Revisiting Iterative Back-Translation from the Perspective of Compositional Generalization

Authors: Yinuo Guo, Hualei Zhu, Zeqi Lin, Bei Chen, Jian-Guang Lou, Dongmei Zhang7601-7609

AAAI 2021 | Conference PDF | Archive PDF | Plain Text | LLM Run Details

Reproducibility Variable Result LLM Response
Research Type Experimental We first empirically show that iterative back-translation substantially improves the performance on compositional generalization benchmarks (CFQ and SCAN). ... Our experiments are also conducted on these two benchmarks. ... We report the experimental results in Table 1 (SCAN) and 2 (CFQ).
Researcher Affiliation Collaboration 1Key Laboratory of Computational Linguistics, School of EECS, Peking University, 2School of Computer Science and Engineering, Beihang University 3Microsoft Research Asia
Pseudocode Yes Algorithm 1 Iterative Back-Translation ... Algorithm 2 Curriculum Iterative Back-Translation
Open Source Code No The paper states: 'We implement iterative backtranslation based on the code of UNdrea MT1 (Artetxe et al. 2018).' and provides a link to the UNdrea MT1 GitHub repository (https://github.com/artetxem/undreamt). This is code for a third-party tool they used, not their own specific open-source implementation of the methodology described in this paper.
Open Datasets Yes Two benchmarks, SCAN (Lake and Baroni 2018) and CFQ (Keysers et al. 2020), have been proposed for measuring the compositional generalization ability of different machine learning-based NLU systems. Our experiments are also conducted on these two benchmarks.

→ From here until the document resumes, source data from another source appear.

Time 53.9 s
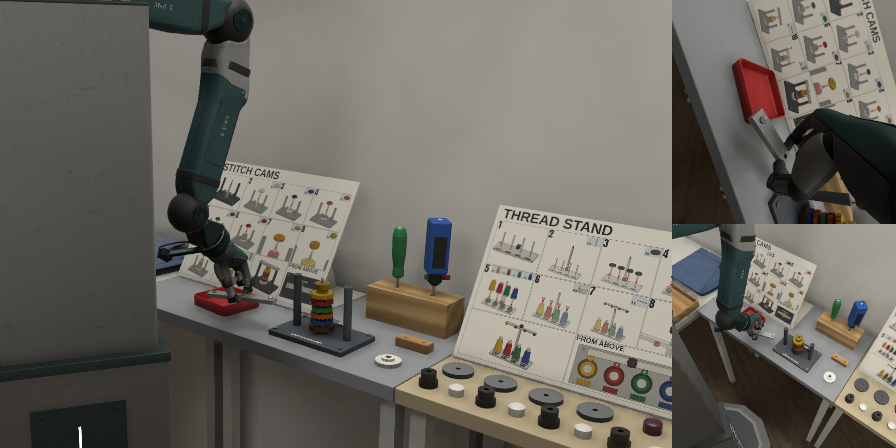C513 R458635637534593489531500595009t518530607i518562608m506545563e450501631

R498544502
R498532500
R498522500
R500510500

Dataset Splits No For SCAN, the paper states: 'we randomly hold out half of the original test data as the dev data'. For CFQ, it states 'CFQ dataset is splitted into train and test sets based on two principles' but does not specify a distinct validation (dev) split for CFQ data used in their experiments. Therefore, complete, explicit train/test/validation splits are not provided for all experimental datasets.

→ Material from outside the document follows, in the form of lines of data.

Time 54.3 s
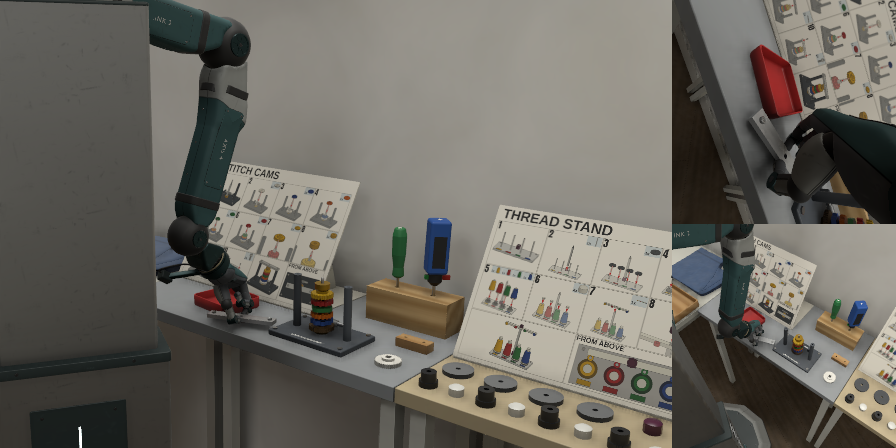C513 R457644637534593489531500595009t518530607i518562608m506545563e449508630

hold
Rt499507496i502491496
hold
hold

Hardware Specification No The paper does not provide specific details regarding the hardware used for running the experiments, such as CPU or GPU models, memory, or cloud computing specifications.
Software Dependencies No The paper mentions that they implemented their work 'based on the code of UNdrea MT1', but it does not specify any version numbers for core software dependencies like Python, PyTorch/TensorFlow, CUDA, or other relevant libraries used in their experimental setup.

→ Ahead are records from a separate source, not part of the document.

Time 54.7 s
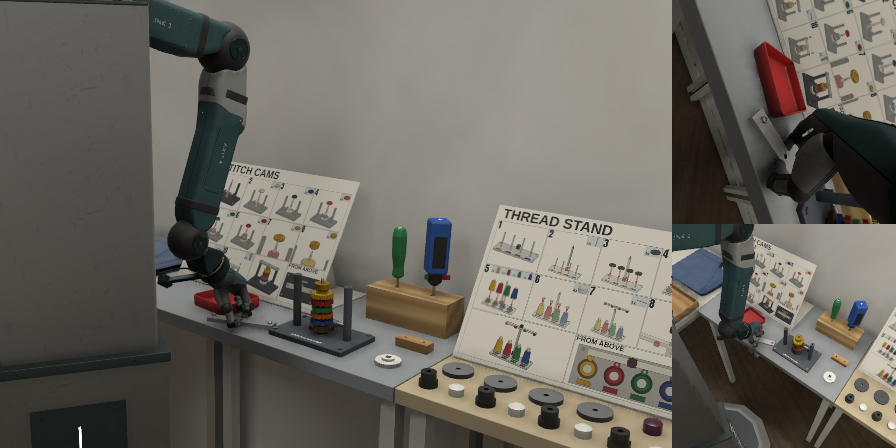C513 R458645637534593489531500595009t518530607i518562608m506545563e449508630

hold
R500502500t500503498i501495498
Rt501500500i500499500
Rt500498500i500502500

Experiment Setup Yes For CFQ, we use a 2-layer GRU encoder-decoder model equipped with attention. We set the size of both word embedding and hidden states to 300. We use a dropout layer with the rate of 0.5 and the training process lasts 30000 iterations with batch size 128. For SCAN, we also use a 2-layer GRU encoder-decoder model with attention. Both of the embedding size and hidden size are set to 200. We use a dropout layer with the rate of 0.5 and the training process lasts 35000 iterations with batch size 64. We set K = 5000 steps in Algorithm 1 for both CFQ and SCAN benchmarks. ... We evaluate the performance of curriculum iterative back-translation with varying c (the number of steps each stage should be trained): 2000/2500/3000/3500/4000.